Economics and Preventing Hospital‐Acquired Infection: Broadening the Perspective
Objective. To present a hypothetical model of the change in economic costs and health benefits to society that result from nosocomial infection control programs.
Design. We use a modeling framework to represent how 2 types of costs change with nosocomial infection control programs: costs incurred by the hospital sector and community health services, as well as the private costs to patients. We also demonstrate how to value the health benefits of nosocomial infection control programs, using quality‐adjusted life years.
Setting. Hypothetical modeling to incorporate the societal perspective.
Subjects. A cohort of 50,000 simulated patients at risk of surgical site infection following total hip replacement.
Intervention(s). A total of 8 hypothetical interventions that change costs and health outcomes among the cohort by preventing cases of surgical site infection following total hip replacement.
Results and Conclusions. We demonstrate that when infection control interventions reduce economic costs and increase health benefits, they should be adopted without further question. If, however, interventions increase economic costs and increase health benefits, then the trade-off between costs and benefits should be examined.
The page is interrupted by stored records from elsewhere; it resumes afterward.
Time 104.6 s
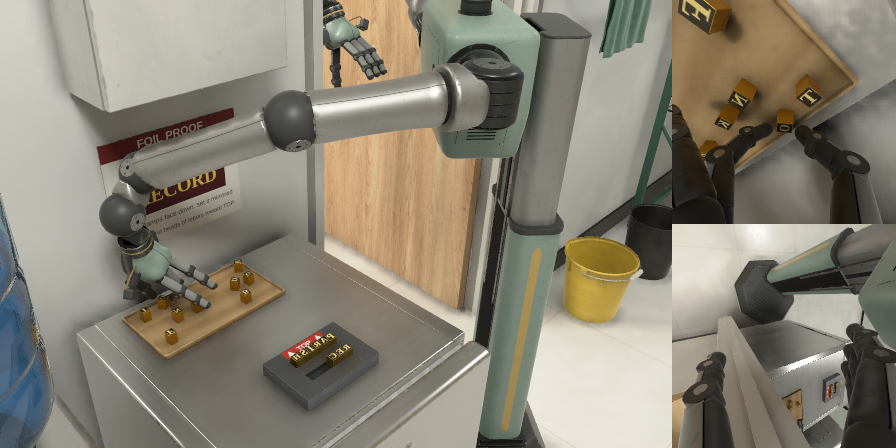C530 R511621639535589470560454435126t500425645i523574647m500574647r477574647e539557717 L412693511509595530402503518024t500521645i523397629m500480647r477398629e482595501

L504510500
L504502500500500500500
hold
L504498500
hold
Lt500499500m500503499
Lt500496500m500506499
Decision‐makers should assess the cost per unit of health benefit from infection control programs, consider the impact on health budgets, and compare infection control with alternative uses of scarce healthcare resources.
Received July 6, 2005; accepted November 10, 2005; electronically published January 25, 2007.
Those who set budgets for infection control in hospitals and decide how those budgets should be allocated between infection control programs must address 2 questions. First, should current rates of healthcare‐acquired infection be reduced, and if so, by how much? Second, which infection control strategies are cost‐effective and/or productively efficient?
Answers can be found by studying how economic costs and health benefits change with different infection control strategies.1 By dividing the change in cost by the change in health benefit for each strategy, the cost per unit of health benefit is estimated. This measure is called an incremental cost‐effectiveness ratio (ICER). For example, a health intervention that increases costs by $50,000 and extends life by 10 years would generate an ICER of $5,000 per life year gained. Lower ICERs imply better value for money from scarce healthcare resources. We provide a formal definition of an ICER in the Appendix. The primary objective of this article is to demonstrate how economic analyses and ICERs can provide answers to both of the questions posed in the previous paragraph. Although these questions were addressed in a recent article,2 that analysis was conducted from the perspective of the hospital administrator, and only the cost of the infection control programs and the resulting changes to hospital costs were included. The conclusions were that infection control programs should be pursued up to the point at which the marginal cost savings from preventing infections compensate for the marginal costs of infection control, and only cost‐effective programs should be used. This implies that some infection control programs are not cost‐effective, and should be rejected by decision makers. Although this model is useful to those working in the hospital sector (ie, those for whom the efficiency of the hospital is paramount), economists recommend that decisions about investing scarce healthcare resources be based on a broader definition of both costs and health benefits.3 Economic evaluation research should reflect the values of all members of society and not just the preferences of those who manage hospital services.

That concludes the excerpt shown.